Some hard cheeses are then heated to temperatures in the range of 35–55 °C (95–131 °F). This forces more whey from the cut curd. It also changes the taste of the finished cheese, affecting both the bacterial culture and the milk chemistry. Cheeses that are heated to the higher temperatures are usually made with thermophilic starter bacteria that survive this step—either Lactobacilli or Streptococci.
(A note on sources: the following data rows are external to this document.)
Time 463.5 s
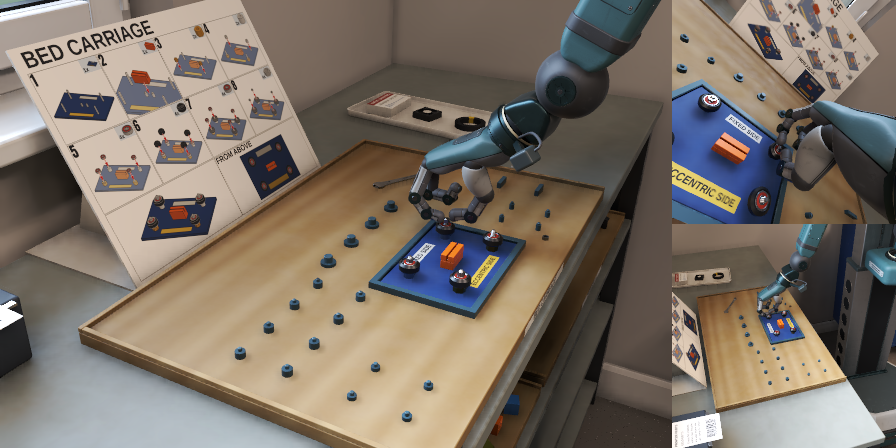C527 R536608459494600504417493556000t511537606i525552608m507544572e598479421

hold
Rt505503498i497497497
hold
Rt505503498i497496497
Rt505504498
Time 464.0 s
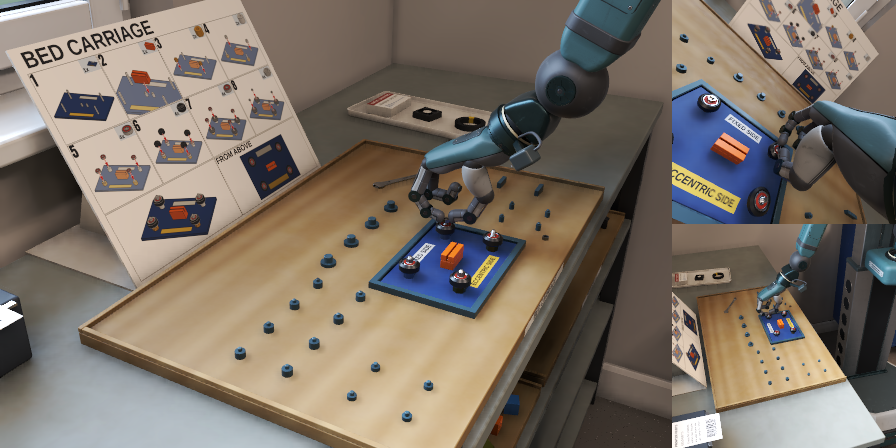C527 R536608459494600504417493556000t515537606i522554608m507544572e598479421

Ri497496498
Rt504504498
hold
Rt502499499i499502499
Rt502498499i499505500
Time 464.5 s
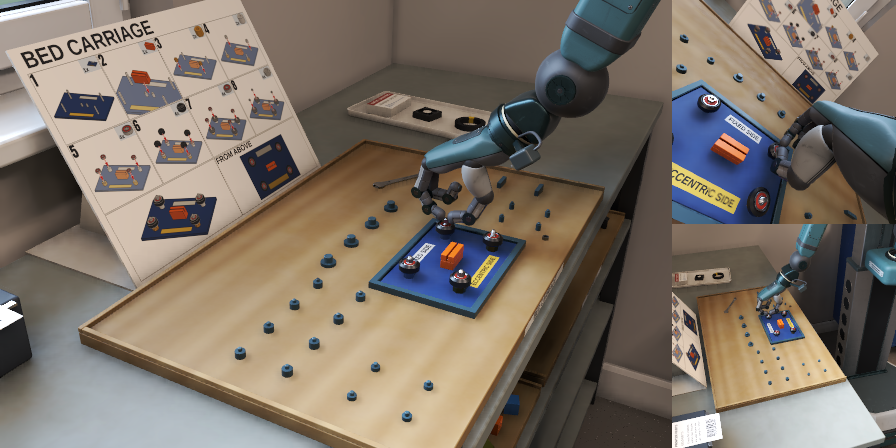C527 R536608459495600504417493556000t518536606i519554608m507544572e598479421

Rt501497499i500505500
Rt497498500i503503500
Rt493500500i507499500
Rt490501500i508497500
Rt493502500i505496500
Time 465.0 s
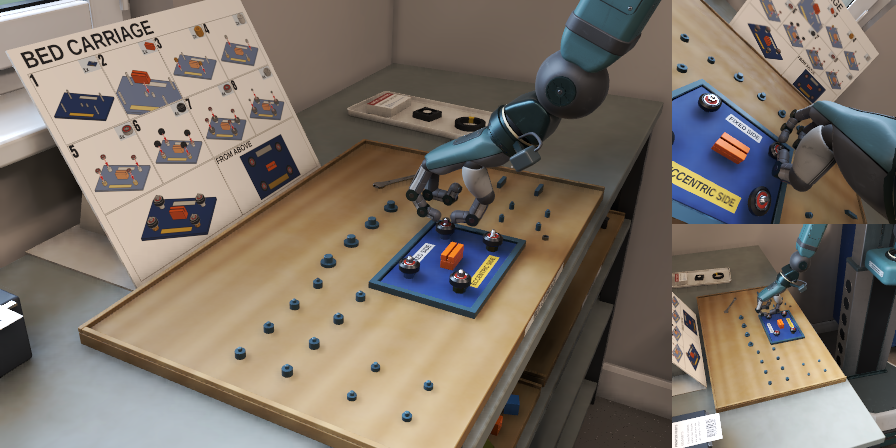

Salt has roles in cheese besides adding a salty flavor. It preserves cheese from spoiling, draws moisture from the curd, and firms cheese’s texture in an interaction with its proteins. Some cheeses are salted from the outside with dry salt or brine washes. Most cheeses have the salt mixed directly into the curds.

 
Cheese factory in the Netherlands

Other techniques influence a cheese's texture and flavor. Some examples are :

  • Stretching: (Mozzarella, Provolone) The curd is stretched and kneaded in hot water, developing a stringy, fibrous body.
  • Cheddaring: (Cheddar, other English cheeses) The cut curd is repeatedly piled up, pushing more moisture away. The curd is also mixed (or milled) for a long time, taking the sharp edges off the cut curd pieces and influencing the final product's texture.
  • Washing: (Edam, Gouda, Colby) The curd is washed in warm water, lowering its acidity and making for a milder-tasting cheese.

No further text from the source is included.